Though out of regional system, Cheney will use Waste-to-Energy
The city of Cheney, which opted out of the Spokane County regional trash system, is opting back in to a major part of it.
This summer, Cheney became only the second city in Washington – behind Seattle – to win approval from the state for a plan to operate an independent garbage system. Cheney will handle its own recycling, household hazardous waste, trash education programs and garbage. But it needed somewhere to put its garbage.
Most trash systems in Washington are county-led and countywide. In November, control of the regional solid waste system in Spokane County will shift from the city of Spokane to Spokane County. It no longer will include all cities within the county.
While some cities opted out of the system to find a cheaper way to dispose trash, Cheney has chosen to stick with the Waste-to-Energy Plant, which is owned by Spokane and will be the main place of disposal for the new regional system.
Though Cheney will remain outside the regional system, it will contract with Spokane to dump it’s trash at the Waste-to-Energy Plant.
Ken Gimpel, Spokane’s assistant utilities director, said Cheney officials determined that creating a new process to haul trash to landfills outside of Spokane County – which Spokane Valley is working to do – would cost more than taking the trash to the West Plains incinerator.
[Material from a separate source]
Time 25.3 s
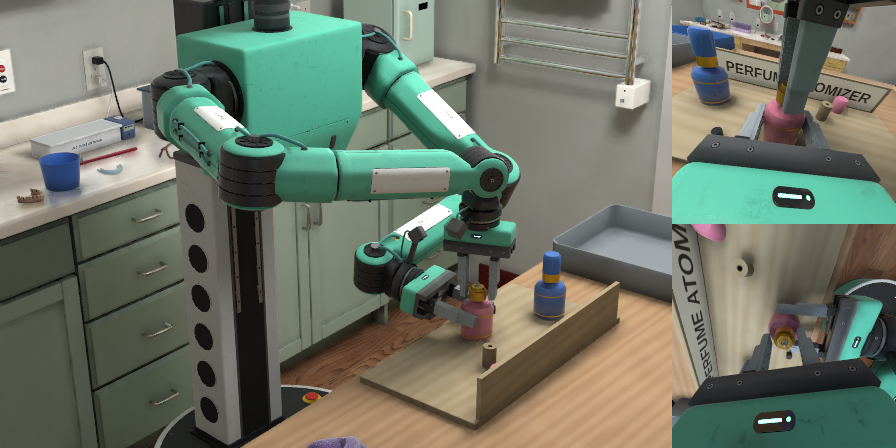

Cheney will pay $60 a ton to dispose trash at the plant. That’s less than the $98.50 a ton that’s charged to garbage trucks that drop off trash because Cheney won’t be using the regional system’s recycling and other services, Gimpel said.
The Spokane City Council on Sept. 8 will consider the agreement to accept Cheney’s trash. The deal also will allow Cheney residents to use the Waste-to-Energy Plant as a dump for the same price city of Spokane residents pay.
Gimpel said he is hoping that Airway Heights and Medical Lake join the regional system. Spokane officials say if those cities don’t send trash picked up at the curb to the plant, residents in those cities likely will pay more to self-haul to the plant.
“The one thing we can’t have is people who are paying into the system subsidizing those who aren’t paying into the system,” said Councilman Mike Allen.
The headline on this story was changed on August 29, 3014 to correct an error. The city of Cheney is not joining the Spokane County regional solid waste system even though it will contract with the city of Spokane to dump its trash at the Waste-to-Energy Plant.